The project was a very large implementation involving the deployment of the whole Oracle E-Business Suite, Release 11.5.9. Several product families were to be deployed, so the rollout of the different product families was conducted in phases. My team and I were deploying Financials, HR, Procurement, Order Management, Manufacturing, Supply Chain Planning (along with Oracle Express), and Intelligence (Financial Analyzer). Okay, it was a colossal Apps implementation.

During the planning and deployment process, we always followed “best practices” to ensure the best possible success while remaining supported by Oracle. The greater challenge was to do the install and deployment while being compliant with the FDA regulations.

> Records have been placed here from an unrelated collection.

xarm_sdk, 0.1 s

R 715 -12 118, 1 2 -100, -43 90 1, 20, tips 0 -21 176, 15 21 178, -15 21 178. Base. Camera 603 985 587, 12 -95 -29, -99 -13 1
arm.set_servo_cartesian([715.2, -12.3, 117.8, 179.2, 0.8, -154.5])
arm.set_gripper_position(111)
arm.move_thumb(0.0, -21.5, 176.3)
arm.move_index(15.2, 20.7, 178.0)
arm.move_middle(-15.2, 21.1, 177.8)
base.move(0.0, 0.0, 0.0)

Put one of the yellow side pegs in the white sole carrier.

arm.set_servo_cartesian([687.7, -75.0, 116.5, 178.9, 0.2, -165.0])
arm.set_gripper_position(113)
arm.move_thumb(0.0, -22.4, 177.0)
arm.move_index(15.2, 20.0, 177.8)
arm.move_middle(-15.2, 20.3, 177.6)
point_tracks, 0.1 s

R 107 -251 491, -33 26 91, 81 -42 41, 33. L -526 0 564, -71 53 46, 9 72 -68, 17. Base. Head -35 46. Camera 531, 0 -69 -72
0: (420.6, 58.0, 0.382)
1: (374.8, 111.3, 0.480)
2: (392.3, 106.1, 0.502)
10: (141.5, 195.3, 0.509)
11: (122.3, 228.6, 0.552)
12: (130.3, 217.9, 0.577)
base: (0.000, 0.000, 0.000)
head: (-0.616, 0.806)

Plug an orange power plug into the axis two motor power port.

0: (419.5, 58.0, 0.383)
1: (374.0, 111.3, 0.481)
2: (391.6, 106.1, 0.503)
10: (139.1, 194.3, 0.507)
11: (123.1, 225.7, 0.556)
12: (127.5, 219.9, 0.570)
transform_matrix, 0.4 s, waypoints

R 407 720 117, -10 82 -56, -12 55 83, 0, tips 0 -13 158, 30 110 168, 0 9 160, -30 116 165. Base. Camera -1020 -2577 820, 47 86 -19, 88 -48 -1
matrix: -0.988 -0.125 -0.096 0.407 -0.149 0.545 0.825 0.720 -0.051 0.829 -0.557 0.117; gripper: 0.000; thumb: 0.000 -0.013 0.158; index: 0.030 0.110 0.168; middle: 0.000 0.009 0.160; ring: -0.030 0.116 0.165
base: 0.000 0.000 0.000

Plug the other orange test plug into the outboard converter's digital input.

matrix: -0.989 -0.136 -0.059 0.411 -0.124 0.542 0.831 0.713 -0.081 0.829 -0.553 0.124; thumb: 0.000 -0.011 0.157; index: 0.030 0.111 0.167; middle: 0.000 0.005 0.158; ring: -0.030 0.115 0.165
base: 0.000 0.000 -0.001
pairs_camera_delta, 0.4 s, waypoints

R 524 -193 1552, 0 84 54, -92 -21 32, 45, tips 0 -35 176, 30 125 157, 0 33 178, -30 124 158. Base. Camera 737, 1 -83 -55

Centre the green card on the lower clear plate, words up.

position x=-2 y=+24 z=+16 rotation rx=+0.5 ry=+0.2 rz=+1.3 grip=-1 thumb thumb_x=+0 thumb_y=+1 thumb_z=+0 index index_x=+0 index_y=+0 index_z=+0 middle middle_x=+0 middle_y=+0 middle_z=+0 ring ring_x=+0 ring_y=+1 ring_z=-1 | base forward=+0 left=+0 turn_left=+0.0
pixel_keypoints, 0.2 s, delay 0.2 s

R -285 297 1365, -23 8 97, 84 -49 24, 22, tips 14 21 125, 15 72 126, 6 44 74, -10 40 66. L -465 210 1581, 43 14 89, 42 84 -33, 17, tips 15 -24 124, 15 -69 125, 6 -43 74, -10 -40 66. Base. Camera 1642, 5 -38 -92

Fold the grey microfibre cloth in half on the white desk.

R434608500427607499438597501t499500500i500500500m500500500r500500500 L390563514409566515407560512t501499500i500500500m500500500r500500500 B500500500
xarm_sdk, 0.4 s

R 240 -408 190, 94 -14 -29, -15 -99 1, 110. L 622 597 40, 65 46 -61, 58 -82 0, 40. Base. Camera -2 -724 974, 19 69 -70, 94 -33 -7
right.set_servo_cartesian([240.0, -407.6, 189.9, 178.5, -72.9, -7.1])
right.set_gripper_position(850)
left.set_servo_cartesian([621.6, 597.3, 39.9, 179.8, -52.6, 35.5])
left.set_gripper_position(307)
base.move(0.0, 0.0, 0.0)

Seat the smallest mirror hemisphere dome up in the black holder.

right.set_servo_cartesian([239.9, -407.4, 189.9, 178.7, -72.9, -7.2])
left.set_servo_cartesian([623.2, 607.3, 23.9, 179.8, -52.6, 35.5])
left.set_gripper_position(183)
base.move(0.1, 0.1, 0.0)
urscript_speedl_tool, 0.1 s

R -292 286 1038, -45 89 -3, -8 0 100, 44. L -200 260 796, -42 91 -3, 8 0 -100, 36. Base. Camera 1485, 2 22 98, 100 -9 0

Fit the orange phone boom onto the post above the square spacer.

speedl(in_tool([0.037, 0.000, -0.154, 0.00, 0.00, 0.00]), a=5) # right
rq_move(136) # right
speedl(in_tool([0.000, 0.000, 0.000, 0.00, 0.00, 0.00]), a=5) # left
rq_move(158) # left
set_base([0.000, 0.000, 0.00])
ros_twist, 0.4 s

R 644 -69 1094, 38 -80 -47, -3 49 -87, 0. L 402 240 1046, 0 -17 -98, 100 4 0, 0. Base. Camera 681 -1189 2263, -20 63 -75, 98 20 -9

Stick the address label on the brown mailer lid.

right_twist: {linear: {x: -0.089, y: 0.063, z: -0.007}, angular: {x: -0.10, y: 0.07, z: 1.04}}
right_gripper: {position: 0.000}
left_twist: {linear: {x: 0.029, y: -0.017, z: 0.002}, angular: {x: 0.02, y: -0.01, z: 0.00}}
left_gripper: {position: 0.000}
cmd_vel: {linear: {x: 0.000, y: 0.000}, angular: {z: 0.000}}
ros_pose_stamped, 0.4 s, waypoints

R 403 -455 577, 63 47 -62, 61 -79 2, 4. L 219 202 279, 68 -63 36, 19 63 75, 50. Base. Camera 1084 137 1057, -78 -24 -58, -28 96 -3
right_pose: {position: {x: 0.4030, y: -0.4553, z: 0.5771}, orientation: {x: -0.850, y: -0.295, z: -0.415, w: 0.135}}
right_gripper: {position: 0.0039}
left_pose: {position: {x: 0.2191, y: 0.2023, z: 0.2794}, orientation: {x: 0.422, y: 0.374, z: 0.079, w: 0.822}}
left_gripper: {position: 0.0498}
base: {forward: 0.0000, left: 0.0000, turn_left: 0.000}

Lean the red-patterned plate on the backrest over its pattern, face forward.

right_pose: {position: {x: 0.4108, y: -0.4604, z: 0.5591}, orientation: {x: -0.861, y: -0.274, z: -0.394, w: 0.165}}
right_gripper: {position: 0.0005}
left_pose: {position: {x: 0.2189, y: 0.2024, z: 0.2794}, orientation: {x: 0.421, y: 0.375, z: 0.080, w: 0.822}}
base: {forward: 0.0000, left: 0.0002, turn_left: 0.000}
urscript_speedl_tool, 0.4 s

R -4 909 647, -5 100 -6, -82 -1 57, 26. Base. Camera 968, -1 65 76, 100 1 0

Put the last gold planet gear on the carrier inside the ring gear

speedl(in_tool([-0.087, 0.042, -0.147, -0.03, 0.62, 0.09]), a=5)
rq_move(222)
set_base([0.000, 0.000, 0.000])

The two most important aspects of doing the deployment according to FDA regulations were, first, to always ensure proper and precise documentation, and second, to always get the documents signed-off by several different managers, each representing their own departments — the technical team, the functional testing team, the IT director, and the QA manager. As a consequence of this process, the pace at which the deployment and changes were rolled out was much more deliberate than in a non-regulated environment.

I had always provided thorough documentation in previous projects, and that helped me a lot in an FDA-regulated environment where that is paramount. Nonetheless, I must admit that I found it challenging having to put together all the required documentation and obtain all the signatures necessary before making any changes to the production system. This requirement made it essential that our documents described our plans very accurately — an excellent thing, as I’ve seen too many projects where extremely poor or absent documentation caused all kinds of problems.

Beyond the experience I gained with the regulations themselves, the rigors of deploying Oracle Apps in an FDA-regulated environment made me much more attentive to the importance of properly documenting the work to be done. I wish everyone the same realization.